Donald Trump's campaign for the Republican Party nomination has emboldened reactionary thugs. Violent attacks have been carried out by Trump supporters against African Americans and the homeless, among others. And Trump has spoken approvingly of physical attacks against those protesting him.

Trump's call for a "total and complete shutdown of Muslims coming to the U.S." and his celebration of anti-Muslim death squads during the American colonization of the Philippines have helped strengthen the hold of violent, xenophobic ideology over the U.S. right wing.

But this rhetoric has been bolstered as well by the Democrats, with President Obama calling for Muslims to police their own communities and stamp out extremists--even as he continues to prosecute the "war on terror," which has served as a gloss for U.S. imperialism over the last decade and a half.

Trump's racist message also resonates with American cops, whom he has called "the most mistreated people" in the country. One prominent police union, the New England Police Benevolent Association, has already endorsed Trump, and individual officers in many U.S. cities and towns are attracted to his spectacular ugliness.
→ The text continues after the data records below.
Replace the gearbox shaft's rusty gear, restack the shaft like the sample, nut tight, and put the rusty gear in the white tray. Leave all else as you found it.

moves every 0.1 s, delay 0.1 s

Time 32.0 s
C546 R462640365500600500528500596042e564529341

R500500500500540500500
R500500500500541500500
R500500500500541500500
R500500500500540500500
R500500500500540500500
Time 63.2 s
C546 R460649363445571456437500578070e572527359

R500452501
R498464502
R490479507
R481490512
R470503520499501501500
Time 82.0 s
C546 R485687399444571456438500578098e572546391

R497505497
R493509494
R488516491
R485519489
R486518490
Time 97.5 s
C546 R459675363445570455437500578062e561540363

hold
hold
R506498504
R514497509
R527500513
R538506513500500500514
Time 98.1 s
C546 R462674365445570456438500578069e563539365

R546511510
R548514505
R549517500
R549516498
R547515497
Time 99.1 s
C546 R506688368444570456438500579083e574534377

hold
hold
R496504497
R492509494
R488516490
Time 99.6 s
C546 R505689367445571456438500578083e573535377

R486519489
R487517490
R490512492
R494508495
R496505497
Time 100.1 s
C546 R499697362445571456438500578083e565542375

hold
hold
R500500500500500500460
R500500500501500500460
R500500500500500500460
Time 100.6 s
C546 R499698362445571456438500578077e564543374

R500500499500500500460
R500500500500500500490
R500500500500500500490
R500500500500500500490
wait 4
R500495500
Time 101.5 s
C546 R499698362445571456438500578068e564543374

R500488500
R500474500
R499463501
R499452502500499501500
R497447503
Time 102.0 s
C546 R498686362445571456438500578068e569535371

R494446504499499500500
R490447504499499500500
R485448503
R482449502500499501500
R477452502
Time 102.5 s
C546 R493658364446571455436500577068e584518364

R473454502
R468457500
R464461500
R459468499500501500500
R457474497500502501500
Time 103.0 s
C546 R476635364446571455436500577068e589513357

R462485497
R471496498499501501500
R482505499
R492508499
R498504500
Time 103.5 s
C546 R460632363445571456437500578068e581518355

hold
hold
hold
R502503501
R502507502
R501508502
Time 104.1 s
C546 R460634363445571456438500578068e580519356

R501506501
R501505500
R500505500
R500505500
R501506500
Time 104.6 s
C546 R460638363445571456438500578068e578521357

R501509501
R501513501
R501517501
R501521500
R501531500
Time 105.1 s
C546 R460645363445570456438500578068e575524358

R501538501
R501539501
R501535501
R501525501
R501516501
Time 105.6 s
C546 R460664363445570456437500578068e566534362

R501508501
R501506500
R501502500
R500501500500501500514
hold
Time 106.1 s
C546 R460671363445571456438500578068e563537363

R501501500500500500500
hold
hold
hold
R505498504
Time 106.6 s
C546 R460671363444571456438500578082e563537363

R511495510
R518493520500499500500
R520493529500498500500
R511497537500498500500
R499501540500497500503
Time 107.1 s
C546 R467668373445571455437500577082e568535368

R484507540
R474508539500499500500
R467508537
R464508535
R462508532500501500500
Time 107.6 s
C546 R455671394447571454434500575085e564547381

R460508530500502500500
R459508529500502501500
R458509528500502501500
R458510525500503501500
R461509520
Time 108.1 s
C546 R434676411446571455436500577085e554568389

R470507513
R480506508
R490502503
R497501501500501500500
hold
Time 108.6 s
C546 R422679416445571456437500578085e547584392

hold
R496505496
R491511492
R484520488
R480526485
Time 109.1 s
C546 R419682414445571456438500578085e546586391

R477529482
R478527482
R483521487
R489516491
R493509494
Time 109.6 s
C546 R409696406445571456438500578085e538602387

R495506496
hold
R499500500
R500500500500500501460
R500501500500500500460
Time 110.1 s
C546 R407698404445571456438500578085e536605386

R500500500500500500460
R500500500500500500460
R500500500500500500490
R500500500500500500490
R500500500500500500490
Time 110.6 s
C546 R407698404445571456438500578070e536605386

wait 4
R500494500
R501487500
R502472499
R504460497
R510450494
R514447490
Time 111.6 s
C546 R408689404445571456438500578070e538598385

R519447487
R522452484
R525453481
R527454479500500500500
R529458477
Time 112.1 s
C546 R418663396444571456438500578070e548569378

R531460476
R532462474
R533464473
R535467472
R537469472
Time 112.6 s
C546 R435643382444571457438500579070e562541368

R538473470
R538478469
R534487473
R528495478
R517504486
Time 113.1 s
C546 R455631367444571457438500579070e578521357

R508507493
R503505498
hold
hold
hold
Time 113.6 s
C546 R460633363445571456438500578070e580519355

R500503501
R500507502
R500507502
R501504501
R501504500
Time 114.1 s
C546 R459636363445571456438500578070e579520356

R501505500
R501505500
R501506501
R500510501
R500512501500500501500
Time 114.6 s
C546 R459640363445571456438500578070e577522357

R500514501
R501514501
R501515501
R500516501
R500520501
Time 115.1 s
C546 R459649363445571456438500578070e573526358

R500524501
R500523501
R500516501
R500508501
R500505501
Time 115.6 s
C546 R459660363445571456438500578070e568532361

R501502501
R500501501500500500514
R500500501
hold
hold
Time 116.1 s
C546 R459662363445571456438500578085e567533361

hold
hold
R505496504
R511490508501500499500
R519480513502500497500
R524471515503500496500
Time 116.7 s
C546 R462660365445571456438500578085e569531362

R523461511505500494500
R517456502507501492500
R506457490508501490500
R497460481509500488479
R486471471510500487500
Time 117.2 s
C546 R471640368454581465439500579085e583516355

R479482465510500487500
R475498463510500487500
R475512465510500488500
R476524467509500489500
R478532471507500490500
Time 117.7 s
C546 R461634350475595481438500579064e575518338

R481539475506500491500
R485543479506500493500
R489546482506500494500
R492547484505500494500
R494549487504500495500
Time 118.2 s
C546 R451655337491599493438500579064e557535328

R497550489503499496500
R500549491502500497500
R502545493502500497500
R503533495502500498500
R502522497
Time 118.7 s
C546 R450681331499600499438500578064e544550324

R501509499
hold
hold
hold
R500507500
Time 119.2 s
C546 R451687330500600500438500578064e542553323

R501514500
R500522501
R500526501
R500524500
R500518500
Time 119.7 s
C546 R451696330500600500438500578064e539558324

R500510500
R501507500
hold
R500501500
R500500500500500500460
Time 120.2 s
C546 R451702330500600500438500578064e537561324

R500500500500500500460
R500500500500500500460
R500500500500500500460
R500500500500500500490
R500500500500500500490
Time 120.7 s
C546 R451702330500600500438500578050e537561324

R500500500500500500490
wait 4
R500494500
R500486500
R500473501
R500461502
Much of the American political establishment is reinforcing the racial hatred spawned by the neoliberal era's socio-economic policies. In the face of one the worst refugee crises in human history, 31 U.S. governors issued statements demanding that refugees, primarily from Syria, be barred from entering their states.

Meanwhile, Barack Obama, the leader of the most powerful country in the world, has promised to admit a mere 10,000 refugees into the country over the course of 2016, hardly even a token amount.

Both the liberal and conservative rejection of refugees is stoking racist violence on the ground in the United States, by lending credence to the absurd notion that those fleeing war and persecution somehow constitute a violent threat to national security. Indiana's own governor is in the midst of a high-profile legal battle with the U.S. District Court to block the resettlement of Syrian refugees in the state. Pence's vilification of refugees makes all perceived "others" in Indiana potential targets.

The murder of Mohamedtaha Omar, Adam Mekki and Muhannad Tairab has to be understood in this context. The larger backdrop to their deaths is a political climate in which Muslims, refugees and minorities are coming under increasing fire as scapegoats for capitalism's profound social crisis.

This process is only intensifying. Our side has to prepare to be organized and bold enough to resist the onslaught of racism, and to dispel the myths and prejudices which help drive people to commit these abominable acts of violence.